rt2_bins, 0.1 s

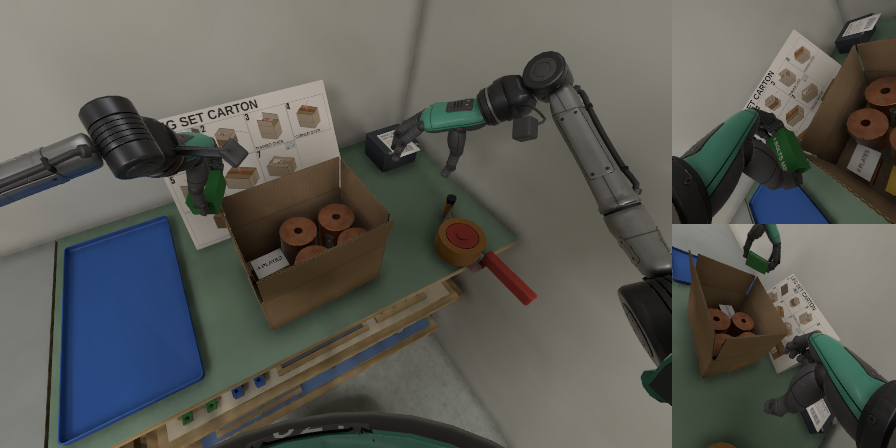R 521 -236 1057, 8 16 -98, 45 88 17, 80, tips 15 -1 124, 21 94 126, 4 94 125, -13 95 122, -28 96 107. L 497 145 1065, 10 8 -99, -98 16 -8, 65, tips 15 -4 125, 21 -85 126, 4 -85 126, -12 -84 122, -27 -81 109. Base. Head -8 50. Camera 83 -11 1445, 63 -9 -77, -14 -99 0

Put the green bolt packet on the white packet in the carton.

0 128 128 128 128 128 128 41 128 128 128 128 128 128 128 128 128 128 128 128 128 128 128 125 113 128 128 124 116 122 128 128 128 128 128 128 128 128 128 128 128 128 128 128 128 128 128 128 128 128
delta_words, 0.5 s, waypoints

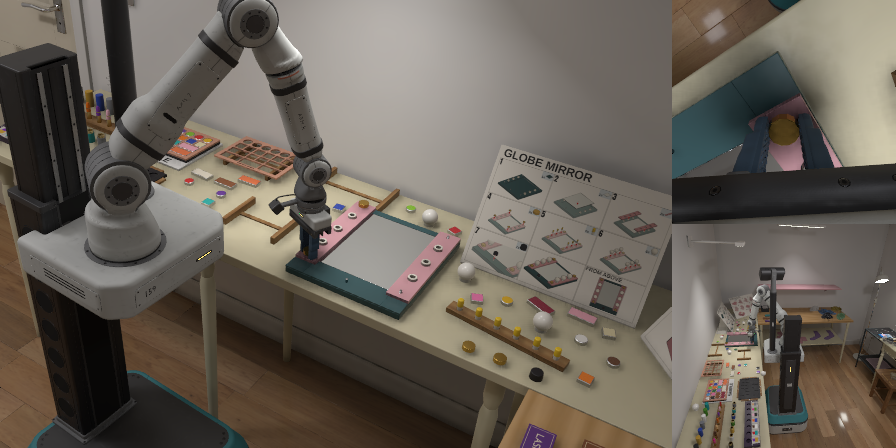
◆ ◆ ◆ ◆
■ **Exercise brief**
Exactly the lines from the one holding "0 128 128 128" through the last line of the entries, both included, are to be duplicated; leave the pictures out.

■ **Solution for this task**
0 128 128 128 128 128 128 41 128 128 128 128 128 128 128 128 128 128 128 128 128 128 128 125 113 128 128 124 116 122 128 128 128 128 128 128 128 128 128 128 128 128 128 128 128 128 128 128 128 128
delta_words, 0.5 s, waypoints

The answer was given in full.